- Genre: Food reality television; Cooking competition;
- Presented by: Danny Boome (2013–2014); Daryn Jones (2014–2015);
- Country of origin: United States
- Original language: English
- No. of seasons: 2
- No. of episodes: 38

Production
- Executive producer: Blair Harley
- Camera setup: Multiple
- Running time: 30 minutes
- Production company: Architect Films

Original release
- Network: Cooking Channel
- Release: July 3, 2013 – January 29, 2015

= Donut Showdown =

American cooking competition series

Donut Showdown is an American food-based television series that aired on Cooking Channel. The show was originally hosted by Danny Boome and was later hosted by Daryn Jones. The series was produced by Architect Films.

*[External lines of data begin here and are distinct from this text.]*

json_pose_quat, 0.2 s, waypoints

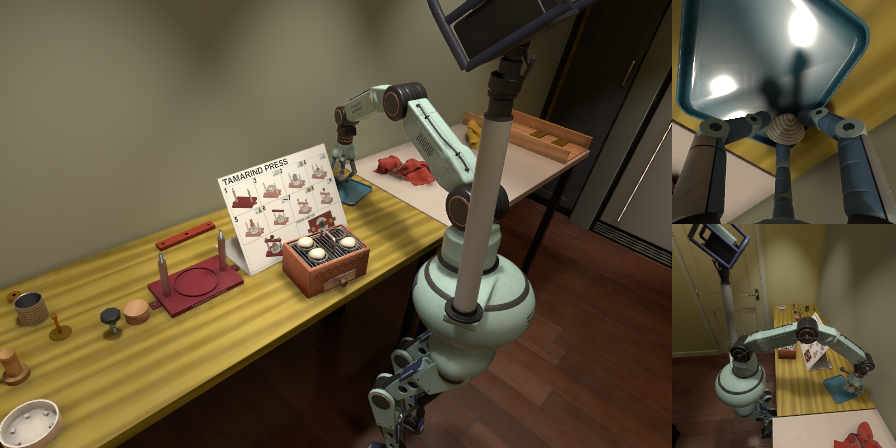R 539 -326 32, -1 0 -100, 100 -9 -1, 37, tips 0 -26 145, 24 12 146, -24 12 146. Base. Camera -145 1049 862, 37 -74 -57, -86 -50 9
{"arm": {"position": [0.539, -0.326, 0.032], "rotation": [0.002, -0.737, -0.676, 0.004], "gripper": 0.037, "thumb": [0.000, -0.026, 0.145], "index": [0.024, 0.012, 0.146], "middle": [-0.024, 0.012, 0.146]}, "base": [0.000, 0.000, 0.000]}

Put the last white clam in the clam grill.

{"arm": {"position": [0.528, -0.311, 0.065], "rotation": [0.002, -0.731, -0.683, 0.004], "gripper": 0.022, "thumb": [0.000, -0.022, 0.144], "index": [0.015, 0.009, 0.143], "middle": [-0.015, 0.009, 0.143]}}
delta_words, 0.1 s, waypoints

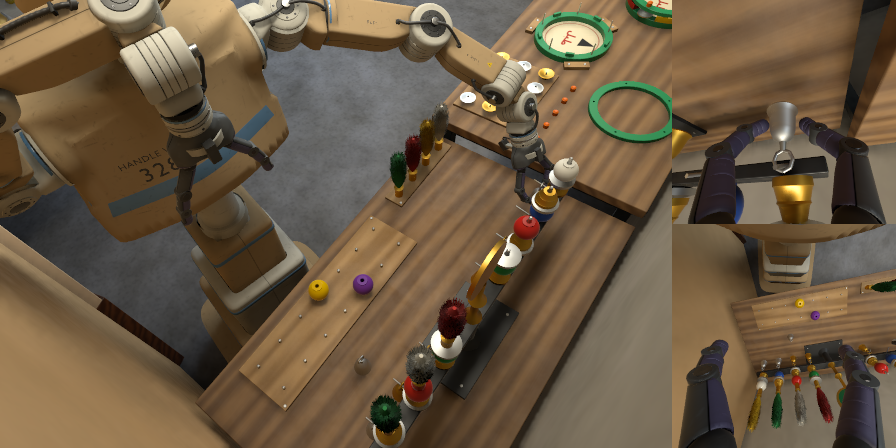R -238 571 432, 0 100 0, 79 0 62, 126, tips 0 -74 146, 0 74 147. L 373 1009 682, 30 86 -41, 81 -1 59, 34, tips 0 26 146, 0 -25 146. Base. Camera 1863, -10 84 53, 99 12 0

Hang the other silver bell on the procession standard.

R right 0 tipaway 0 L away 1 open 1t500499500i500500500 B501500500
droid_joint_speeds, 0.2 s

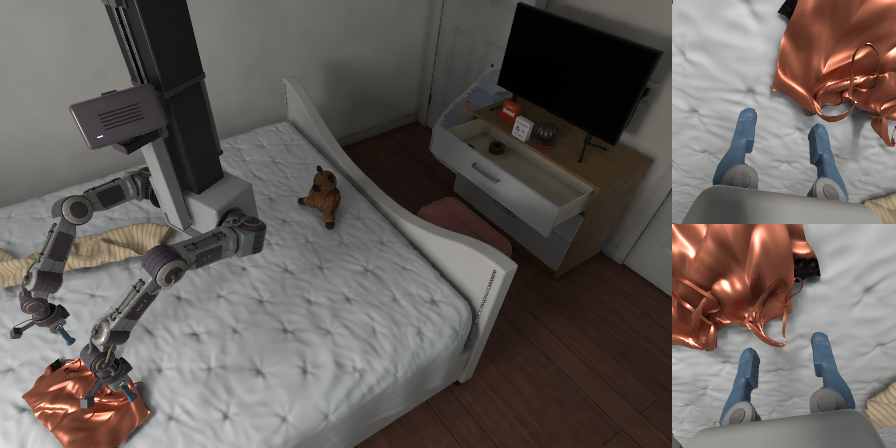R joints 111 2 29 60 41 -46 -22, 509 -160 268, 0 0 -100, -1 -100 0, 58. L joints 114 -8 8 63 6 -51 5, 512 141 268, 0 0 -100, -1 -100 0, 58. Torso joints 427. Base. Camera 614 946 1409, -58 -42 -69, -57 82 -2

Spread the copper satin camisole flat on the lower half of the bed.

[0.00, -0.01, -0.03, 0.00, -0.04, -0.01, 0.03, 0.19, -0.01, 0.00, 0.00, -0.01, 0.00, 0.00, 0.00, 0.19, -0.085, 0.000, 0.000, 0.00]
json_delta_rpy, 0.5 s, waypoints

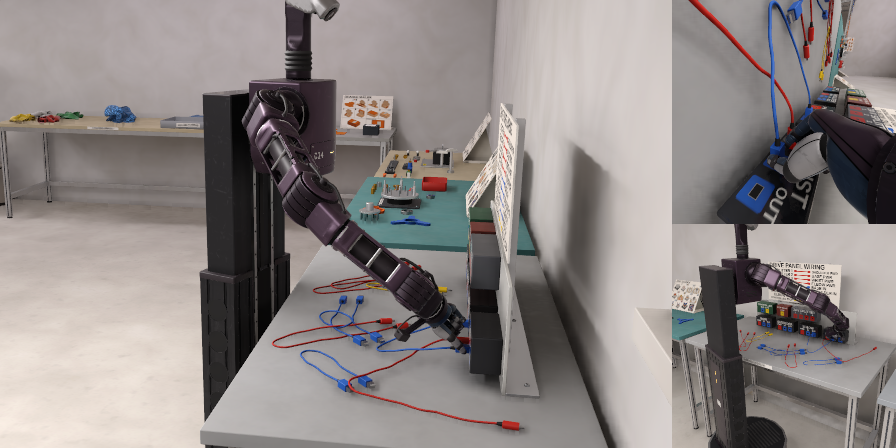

The series pits three contestants against each other to make donuts, with the winner awarded a US$10,000 prize.

==Episodes==

===Season 1 (2013)===

| No. overall | No. in season | Title | Original release date | US viewers (millions) |
|---|---|---|---|---|
| 1 | 1 | "Good Morning" | July 3, 2013 | N/A |
| 2 | 2 | "Camping" | July 10, 2013 | N/A |
| 3 | 3 | "Fire & Ice" | July 17, 2013 | N/A |
| 4 | 4 | "Land of the Rising Sun" | July 24, 2013 | N/A |
| 5 | 5 | "Cinco de Mayo" | July 31, 2013 | N/A |
| 6 | 6 | "Bollywood" | August 7, 2013 | N/A |
| 7 | 7 | "Retro Diner" | August 14, 2013 | N/A |
| 8 | 8 | "Carnival" | August 21, 2013 | N/A |
| 9 | 9 | "High School Cafeteria" | August 28, 2013 | N/A |
| 10 | 10 | "Pub Grub" | September 4, 2013 | N/A |
| 11 | 11 | "Harvest" | September 11, 2013 | N/A |
| 12 | 12 | "Love" | September 18, 2013 | N/A |

==Broadcast==
The series premiered in America on The Cooking Channel on 3 July 2013.

Internationally, the series premiered in Australia on 14 August 2015 on LifeStyle Food in double episodes each week.